Counterfactual surrogate models let Dyna-style RL train HVAC controllers with five weeks of building data instead of six to twelve months.

A machine-rendered reading of the paper's core claim, the machinery that carries it, and where it could break.

The paper introduces Counter-Dyna to improve the data efficiency of model-based reinforcement learning for building HVAC control. It replaces standard surrogate models with counterfactual ones that exploit state-space invariances to predict only the dynamics affected by control actions, leaving weather, prices, and other exogenous variables out of the learning loop. This change allows the Dyna algorithm to reach effective policies after far fewer real interactions with the environment. Prior methods needed six to twelve months of data; the new approach succeeds with five weeks while still producing 5.3 to 17 percent cost reductions in BOPTEST simulations. A reader would care because data collection in occupied buildings is costly and slow, so lowering the requirement makes reinforcement learning practical for everyday energy management.

Core claim

Counter-Dyna creates data-efficient counterfactual surrogate models (CSM) by leveraging invariances in the state-space. Using a CSM in Dyna speeds up RL training measured in environment interaction data compared to previous results. In comparison with previous state-of-the-art that used 6-12 months of environment interactions, our method needs only 5 weeks. We evaluate our method in a large simulation study using the literature standard BOPTEST framework and proximal policy algorithm (PPO) as the RL algorithm. Our results show cost-saving potentials of 5.3% to 17.0% in a hypothetical deployment scenario.

What carries the argument

Counterfactual surrogate models (CSM) that predict only controllable dynamics by exploiting invariances to exogenous state variables such as weather and electricity prices.

If this is right

  • Effective HVAC policies become trainable with roughly one-tenth the real-world interaction data previously required.
  • Energy cost reductions between 5.3 and 17 percent remain achievable under the reduced-data regime.
  • The approach works inside the standard BOPTEST simulation framework using the PPO algorithm.
  • Model-based RL for building control moves closer to real-world viability because data collection time drops from months to weeks.

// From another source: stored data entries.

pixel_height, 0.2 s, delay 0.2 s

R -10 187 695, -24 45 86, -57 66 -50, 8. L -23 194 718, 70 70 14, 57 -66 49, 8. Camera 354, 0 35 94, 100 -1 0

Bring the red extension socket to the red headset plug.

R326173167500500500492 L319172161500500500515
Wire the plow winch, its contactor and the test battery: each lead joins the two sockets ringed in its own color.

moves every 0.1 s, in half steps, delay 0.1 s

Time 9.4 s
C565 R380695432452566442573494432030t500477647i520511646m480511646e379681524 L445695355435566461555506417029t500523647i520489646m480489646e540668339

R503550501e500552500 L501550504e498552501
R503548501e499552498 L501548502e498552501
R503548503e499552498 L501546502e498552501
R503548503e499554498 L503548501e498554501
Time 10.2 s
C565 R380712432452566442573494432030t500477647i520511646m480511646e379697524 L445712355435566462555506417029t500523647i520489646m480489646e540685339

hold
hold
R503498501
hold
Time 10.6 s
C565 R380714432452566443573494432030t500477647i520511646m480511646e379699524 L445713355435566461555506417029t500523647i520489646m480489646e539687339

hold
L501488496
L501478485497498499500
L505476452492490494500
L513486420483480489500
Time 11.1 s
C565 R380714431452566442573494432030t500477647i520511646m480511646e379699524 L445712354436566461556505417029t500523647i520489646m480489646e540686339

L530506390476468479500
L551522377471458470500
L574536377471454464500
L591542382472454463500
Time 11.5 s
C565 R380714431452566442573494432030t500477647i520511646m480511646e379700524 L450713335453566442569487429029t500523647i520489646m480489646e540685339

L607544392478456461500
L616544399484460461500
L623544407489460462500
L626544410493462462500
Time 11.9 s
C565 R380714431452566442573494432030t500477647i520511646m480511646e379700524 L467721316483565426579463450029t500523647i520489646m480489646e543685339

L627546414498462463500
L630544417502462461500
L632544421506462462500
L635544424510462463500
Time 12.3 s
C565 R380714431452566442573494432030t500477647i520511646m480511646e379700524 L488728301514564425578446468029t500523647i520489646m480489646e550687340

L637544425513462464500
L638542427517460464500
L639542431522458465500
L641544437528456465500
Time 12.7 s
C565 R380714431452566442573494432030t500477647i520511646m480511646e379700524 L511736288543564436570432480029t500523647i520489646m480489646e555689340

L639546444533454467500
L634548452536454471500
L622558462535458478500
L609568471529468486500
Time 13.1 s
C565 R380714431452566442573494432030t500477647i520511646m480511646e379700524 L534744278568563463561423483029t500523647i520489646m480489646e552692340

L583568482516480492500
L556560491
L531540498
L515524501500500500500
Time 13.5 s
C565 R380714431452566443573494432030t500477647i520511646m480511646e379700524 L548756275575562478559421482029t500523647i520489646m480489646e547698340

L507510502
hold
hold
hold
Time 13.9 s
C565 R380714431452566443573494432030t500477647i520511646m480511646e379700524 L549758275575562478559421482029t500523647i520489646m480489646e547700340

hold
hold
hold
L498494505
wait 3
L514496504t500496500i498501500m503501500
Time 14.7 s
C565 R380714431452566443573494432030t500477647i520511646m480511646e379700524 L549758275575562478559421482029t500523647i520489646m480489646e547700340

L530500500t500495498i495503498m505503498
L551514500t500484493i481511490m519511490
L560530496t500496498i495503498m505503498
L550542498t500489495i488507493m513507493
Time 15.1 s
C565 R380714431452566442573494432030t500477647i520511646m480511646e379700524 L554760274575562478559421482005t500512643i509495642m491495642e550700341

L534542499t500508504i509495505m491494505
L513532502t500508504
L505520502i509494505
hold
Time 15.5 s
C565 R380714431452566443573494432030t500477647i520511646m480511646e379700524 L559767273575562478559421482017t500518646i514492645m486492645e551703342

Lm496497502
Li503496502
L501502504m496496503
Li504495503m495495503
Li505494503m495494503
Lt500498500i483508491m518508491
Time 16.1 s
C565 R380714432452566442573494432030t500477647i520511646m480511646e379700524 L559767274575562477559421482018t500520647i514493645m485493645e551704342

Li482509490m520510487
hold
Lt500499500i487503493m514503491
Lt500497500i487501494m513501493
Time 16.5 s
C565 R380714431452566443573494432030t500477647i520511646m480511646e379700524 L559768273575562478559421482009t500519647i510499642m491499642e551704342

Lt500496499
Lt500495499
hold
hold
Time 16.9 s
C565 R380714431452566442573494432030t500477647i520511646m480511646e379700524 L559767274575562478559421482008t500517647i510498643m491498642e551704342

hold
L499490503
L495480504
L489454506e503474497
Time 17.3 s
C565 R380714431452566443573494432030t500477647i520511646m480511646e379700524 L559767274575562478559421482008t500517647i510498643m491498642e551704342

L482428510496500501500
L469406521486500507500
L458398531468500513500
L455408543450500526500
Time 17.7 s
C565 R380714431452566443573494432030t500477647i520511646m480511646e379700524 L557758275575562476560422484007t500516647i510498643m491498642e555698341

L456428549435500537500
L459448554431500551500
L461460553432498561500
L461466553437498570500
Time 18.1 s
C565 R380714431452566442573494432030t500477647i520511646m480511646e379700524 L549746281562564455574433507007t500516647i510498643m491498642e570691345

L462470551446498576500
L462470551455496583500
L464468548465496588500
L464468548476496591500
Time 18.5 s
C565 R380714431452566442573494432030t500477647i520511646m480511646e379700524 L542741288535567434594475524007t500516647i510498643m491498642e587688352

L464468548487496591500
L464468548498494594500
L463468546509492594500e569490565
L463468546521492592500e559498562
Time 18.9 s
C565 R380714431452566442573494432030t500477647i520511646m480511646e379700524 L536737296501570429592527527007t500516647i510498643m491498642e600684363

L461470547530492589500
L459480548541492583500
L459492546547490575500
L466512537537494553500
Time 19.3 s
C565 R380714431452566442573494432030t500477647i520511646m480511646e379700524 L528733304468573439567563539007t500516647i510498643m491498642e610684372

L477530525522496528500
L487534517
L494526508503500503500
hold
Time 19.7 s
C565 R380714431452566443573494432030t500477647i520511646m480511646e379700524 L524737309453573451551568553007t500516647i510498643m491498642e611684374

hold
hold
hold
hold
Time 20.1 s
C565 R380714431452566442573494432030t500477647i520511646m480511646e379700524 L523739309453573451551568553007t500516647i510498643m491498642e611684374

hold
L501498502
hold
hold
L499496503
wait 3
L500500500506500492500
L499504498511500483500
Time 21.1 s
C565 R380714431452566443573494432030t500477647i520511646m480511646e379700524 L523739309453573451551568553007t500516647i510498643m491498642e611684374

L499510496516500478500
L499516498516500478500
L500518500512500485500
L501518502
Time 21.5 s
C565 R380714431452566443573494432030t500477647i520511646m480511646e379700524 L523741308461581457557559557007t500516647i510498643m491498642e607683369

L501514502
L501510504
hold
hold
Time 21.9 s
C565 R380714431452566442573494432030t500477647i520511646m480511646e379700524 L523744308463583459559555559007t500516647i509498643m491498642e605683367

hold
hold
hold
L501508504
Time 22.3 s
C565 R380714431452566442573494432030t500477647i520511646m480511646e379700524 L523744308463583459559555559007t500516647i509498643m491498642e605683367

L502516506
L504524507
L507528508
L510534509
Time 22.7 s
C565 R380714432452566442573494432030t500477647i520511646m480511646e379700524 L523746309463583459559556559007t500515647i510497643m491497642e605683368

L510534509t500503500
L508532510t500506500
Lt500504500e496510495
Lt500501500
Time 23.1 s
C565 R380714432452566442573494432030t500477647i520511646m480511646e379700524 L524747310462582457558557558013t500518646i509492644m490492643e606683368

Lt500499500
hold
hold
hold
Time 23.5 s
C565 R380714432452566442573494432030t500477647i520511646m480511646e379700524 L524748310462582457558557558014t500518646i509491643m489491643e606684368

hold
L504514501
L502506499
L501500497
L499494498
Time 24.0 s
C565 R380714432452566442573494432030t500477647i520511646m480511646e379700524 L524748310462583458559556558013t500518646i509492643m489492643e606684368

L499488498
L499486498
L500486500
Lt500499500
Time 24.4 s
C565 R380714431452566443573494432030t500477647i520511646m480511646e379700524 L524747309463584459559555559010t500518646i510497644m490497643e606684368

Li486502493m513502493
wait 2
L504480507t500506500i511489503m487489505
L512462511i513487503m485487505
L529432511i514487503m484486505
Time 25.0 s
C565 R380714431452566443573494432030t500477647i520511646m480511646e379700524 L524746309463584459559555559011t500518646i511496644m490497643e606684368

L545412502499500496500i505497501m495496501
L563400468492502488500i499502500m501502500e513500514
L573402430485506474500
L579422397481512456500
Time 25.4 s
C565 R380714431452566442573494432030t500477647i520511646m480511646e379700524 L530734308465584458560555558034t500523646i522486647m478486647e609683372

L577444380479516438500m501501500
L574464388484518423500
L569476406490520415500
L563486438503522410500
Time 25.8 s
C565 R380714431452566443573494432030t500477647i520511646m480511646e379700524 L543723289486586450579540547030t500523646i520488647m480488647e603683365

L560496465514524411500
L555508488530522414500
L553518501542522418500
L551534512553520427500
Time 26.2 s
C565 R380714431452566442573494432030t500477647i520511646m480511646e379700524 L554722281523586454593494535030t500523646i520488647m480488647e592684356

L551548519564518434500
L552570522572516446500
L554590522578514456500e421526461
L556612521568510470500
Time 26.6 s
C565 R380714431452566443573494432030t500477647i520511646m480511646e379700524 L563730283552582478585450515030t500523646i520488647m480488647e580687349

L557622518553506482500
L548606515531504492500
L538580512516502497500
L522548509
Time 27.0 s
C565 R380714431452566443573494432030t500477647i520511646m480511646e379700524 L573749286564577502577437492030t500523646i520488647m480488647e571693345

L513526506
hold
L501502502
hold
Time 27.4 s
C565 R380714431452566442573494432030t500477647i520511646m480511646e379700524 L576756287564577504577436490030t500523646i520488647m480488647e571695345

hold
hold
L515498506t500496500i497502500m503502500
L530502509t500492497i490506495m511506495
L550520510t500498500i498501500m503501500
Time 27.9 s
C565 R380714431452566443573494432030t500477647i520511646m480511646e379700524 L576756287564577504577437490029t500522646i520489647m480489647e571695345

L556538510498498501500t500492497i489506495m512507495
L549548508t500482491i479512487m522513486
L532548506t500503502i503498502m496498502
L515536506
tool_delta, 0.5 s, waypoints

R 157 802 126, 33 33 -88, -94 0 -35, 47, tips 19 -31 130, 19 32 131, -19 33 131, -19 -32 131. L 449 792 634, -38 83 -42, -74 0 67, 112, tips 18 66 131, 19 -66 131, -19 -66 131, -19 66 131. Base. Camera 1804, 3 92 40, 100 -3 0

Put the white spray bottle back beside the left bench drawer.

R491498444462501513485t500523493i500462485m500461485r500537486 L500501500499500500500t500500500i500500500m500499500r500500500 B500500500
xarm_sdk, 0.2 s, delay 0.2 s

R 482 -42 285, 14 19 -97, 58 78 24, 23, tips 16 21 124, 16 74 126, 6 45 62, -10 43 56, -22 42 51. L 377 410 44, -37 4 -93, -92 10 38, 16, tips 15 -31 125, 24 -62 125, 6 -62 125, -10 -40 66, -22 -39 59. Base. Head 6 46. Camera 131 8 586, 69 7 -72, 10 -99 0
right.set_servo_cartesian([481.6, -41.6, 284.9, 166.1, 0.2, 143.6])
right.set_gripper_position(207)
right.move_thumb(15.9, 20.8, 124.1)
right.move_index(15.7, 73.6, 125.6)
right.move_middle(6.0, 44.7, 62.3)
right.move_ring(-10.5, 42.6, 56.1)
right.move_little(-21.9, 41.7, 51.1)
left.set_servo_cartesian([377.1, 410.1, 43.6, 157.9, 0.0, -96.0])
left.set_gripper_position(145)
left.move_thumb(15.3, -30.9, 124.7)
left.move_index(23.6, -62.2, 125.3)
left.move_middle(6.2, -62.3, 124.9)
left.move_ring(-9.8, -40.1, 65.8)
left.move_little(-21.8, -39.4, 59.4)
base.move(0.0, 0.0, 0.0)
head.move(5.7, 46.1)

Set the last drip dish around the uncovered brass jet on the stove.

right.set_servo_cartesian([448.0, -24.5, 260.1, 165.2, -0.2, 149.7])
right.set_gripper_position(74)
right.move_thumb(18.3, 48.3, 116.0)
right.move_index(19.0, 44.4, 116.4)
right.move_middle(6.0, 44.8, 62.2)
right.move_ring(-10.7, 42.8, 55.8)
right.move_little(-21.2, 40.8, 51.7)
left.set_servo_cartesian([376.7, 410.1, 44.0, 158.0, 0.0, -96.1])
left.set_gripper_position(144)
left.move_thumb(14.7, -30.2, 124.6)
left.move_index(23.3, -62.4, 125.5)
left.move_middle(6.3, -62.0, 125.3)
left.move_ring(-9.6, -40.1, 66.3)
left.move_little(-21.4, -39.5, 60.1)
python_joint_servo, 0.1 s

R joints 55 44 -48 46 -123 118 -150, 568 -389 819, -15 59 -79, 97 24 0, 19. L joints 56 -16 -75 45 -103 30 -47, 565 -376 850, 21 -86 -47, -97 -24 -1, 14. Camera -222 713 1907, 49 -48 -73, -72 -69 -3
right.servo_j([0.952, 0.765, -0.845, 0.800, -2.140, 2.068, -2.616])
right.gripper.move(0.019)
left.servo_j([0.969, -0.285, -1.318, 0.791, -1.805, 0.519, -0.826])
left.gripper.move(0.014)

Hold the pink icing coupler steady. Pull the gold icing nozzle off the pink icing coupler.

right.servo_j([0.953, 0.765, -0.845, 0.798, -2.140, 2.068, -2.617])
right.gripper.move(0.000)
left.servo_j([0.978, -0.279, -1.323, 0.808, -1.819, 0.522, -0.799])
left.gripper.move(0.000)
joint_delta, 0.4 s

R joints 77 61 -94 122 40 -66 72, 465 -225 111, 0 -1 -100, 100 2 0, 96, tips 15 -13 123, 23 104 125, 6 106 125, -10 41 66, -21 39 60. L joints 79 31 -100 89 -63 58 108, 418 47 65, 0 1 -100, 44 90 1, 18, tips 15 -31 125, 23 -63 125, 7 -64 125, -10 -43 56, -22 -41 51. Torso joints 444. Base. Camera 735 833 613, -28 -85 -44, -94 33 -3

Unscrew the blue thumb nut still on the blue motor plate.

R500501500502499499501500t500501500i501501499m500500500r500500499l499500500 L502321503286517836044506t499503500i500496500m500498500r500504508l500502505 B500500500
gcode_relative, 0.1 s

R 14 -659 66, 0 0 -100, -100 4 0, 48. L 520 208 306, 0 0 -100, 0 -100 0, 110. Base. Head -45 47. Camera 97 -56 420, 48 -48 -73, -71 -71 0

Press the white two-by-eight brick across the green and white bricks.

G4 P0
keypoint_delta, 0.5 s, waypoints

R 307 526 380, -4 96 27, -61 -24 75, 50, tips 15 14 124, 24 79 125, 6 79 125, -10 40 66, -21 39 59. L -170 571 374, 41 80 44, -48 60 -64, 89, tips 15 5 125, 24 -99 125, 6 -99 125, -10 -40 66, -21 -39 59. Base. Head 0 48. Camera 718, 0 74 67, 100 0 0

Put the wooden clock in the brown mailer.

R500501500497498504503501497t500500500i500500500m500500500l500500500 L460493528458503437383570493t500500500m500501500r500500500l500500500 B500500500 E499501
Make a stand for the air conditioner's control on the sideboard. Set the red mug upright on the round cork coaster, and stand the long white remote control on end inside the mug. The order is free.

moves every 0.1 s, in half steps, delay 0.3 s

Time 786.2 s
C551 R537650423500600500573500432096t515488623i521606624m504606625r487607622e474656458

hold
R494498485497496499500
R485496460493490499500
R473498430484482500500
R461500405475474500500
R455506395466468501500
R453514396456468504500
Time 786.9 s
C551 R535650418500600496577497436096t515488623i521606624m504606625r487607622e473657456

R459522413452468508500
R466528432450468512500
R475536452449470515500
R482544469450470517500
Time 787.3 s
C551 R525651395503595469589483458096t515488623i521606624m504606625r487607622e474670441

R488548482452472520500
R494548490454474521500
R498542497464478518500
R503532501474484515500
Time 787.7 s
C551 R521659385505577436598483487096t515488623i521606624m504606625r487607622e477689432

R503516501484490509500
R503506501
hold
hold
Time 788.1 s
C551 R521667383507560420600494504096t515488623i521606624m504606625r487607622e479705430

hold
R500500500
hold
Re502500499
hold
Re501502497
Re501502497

Where Pith is reading between the lines

These are editorial extensions of the paper, not claims the author makes directly.

  • The same invariance-leveraging trick could apply to other control tasks that mix controllable states with large exogenous signals, such as grid or traffic management.
  • Physical-building experiments would be required to check whether simulation-trained policies retain their performance once sensor noise and unmodeled dynamics appear.
  • Pairing the counterfactual models with transfer or meta-learning techniques might shrink the remaining data requirement even further.

Load-bearing premise

The counterfactual surrogate models accurately capture the controllable building dynamics without introducing bias that would degrade the policy when it is transferred to the real environment.

What would settle it

If a policy trained inside Counter-Dyna requires more than five weeks of interactions or produces lower cost savings than a policy trained directly on the real building in the same BOPTEST scenario, the data-efficiency claim would be falsified.

Figures

Figures reproduced from arXiv: 2605.04555 by Christoph Goebel, Fabian Raisch, Jan Marco Ruiz de Vargas, Pierre Pinson, Zoltan Nagy.

Figure 1
Figure 1. Figure 1: Left: Flowchart illustrating the Dyna workflow. Right: Based on a point in the real episode (blue), the surrogate model view at source ↗
Figure 2
Figure 2. Figure 2: Causal diagram describing the causal relationships view at source ↗
Figure 3
Figure 3. Figure 3: Average episodic rewards. 1 week = 1 episode. Left: Counter-Dyna runs for 5 and 10 weeks. Right: Model-free runs for view at source ↗
Figure 4
Figure 4. Figure 4: Control performance of the best runs per category during the peak heating period. view at source ↗
Figure 5
Figure 5. Figure 5: Control performance of the best runs per category during the typical heating period. view at source ↗
Figure 6
Figure 6. Figure 6: Scatterplot of cost and discomfort for the best runs view at source ↗
Figure 7
Figure 7. Figure 7: PPO box plots of cost and discomfort for both testing periods, with distributions over the 30 different seeds. view at source ↗
Figure 8
Figure 8. Figure 8: Top: Comparing zone temperatures for in-sample view at source ↗
Figure 10
Figure 10. Figure 10: SAC box plots of cost and discomfort for both testing periods, with distributions over the 30 different seeds. view at source ↗
Figure 11
Figure 11. Figure 11: Learning curves for different synth:real data ratios. view at source ↗
Figure 12
Figure 12. Figure 12: Cost vs. discomfort when varying the synth:real view at source ↗
Figure 15
Figure 15. Figure 15: Cost vs. discomfort when varying the cost weight view at source ↗
read the original abstract

Model-based reinforcement learning (MBRL) offers a promising approach for data-efficient energy management in buildings, combining the strengths of predictive modeling and reinforcement learning. While previous MBRL methods applied to HVAC control have reduced training data requirements, they still require several months of interaction with the building to learn a satisfactory control policy. A key reason is that existing surrogate models attempt to predict the entire state-space, including weather and electricity prices that are unaffected by control actions, or completely ignore these variables. Addressing these issues, we propose Counter-Dyna, a method that enhances the data-efficiency of Dyna, an MBRL method. We create data-efficient counterfactual surrogate models (CSM) by leveraging invariances in the state-space. Using a CSM in Dyna speeds up RL training measured in environment interaction data compared to previous results. In comparison with previous state-of-the-art that used 6-12 months of environment interactions, our method needs only 5 weeks. We evaluate our method in a large simulation study using the literature standard BOPTEST framework and proximal policy algorithm (PPO) as the RL algorithm. Our results show cost-saving potentials of 5.3% to 17.0% in a hypothetical deployment scenario. Our work is a significant step towards making real-world deployment of RL algorithms in HVAC control practically viable.

Editorial analysis

A structured set of objections, weighed in public.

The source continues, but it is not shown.